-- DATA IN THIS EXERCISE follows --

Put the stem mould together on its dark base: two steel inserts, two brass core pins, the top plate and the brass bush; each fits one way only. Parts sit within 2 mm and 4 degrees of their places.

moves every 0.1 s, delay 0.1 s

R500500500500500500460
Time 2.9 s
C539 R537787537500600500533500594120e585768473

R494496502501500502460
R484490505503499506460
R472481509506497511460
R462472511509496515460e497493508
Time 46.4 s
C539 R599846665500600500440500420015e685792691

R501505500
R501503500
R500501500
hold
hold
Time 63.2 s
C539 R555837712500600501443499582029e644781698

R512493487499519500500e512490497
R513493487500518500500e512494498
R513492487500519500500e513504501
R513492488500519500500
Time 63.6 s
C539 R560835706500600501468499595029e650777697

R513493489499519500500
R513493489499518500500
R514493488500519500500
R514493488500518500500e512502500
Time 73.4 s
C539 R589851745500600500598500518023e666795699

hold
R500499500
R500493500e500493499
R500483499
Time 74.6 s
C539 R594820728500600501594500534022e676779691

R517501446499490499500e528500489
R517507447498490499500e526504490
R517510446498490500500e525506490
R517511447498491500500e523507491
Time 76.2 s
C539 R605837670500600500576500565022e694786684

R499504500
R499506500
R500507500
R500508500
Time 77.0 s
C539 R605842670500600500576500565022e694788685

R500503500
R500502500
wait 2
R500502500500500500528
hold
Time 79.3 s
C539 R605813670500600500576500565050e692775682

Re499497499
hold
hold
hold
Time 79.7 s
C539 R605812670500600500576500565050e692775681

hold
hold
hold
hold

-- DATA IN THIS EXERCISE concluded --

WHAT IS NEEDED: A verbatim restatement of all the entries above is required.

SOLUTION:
Put the stem mould together on its dark base: two steel inserts, two brass core pins, the top plate and the brass bush; each fits one way only. Parts sit within 2 mm and 4 degrees of their places.

moves every 0.1 s, delay 0.1 s

R500500500500500500460
Time 2.9 s
C539 R537787537500600500533500594120e585768473

R494496502501500502460
R484490505503499506460
R472481509506497511460
R462472511509496515460e497493508
Time 46.4 s
C539 R599846665500600500440500420015e685792691

R501505500
R501503500
R500501500
hold
hold
Time 63.2 s
C539 R555837712500600501443499582029e644781698

R512493487499519500500e512490497
R513493487500518500500e512494498
R513492487500519500500e513504501
R513492488500519500500
Time 63.6 s
C539 R560835706500600501468499595029e650777697

R513493489499519500500
R513493489499518500500
R514493488500519500500
R514493488500518500500e512502500
Time 73.4 s
C539 R589851745500600500598500518023e666795699

hold
R500499500
R500493500e500493499
R500483499
Time 74.6 s
C539 R594820728500600501594500534022e676779691

R517501446499490499500e528500489
R517507447498490499500e526504490
R517510446498490500500e525506490
R517511447498491500500e523507491
Time 76.2 s
C539 R605837670500600500576500565022e694786684

R499504500
R499506500
R500507500
R500508500
Time 77.0 s
C539 R605842670500600500576500565022e694788685

R500503500
R500502500
wait 2
R500502500500500500528
hold
Time 79.3 s
C539 R605813670500600500576500565050e692775682

Re499497499
hold
hold
hold
Time 79.7 s
C539 R605812670500600500576500565050e692775681

hold
hold
hold
hold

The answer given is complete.